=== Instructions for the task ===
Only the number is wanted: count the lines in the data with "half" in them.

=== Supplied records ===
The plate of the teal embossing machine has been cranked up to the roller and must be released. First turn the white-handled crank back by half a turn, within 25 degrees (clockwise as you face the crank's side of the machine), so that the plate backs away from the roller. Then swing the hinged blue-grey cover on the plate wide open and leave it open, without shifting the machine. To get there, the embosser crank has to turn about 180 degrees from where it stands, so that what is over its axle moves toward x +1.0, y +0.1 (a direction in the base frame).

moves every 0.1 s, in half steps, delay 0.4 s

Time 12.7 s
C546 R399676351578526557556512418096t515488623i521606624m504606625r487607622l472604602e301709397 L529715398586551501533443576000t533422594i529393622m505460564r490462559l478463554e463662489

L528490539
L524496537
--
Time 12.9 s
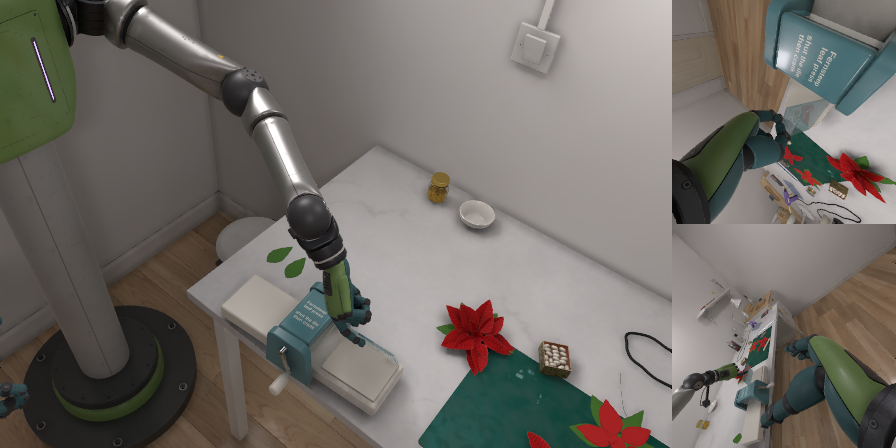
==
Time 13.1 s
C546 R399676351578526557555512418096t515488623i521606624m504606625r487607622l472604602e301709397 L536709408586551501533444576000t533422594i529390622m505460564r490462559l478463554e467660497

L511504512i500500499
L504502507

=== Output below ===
2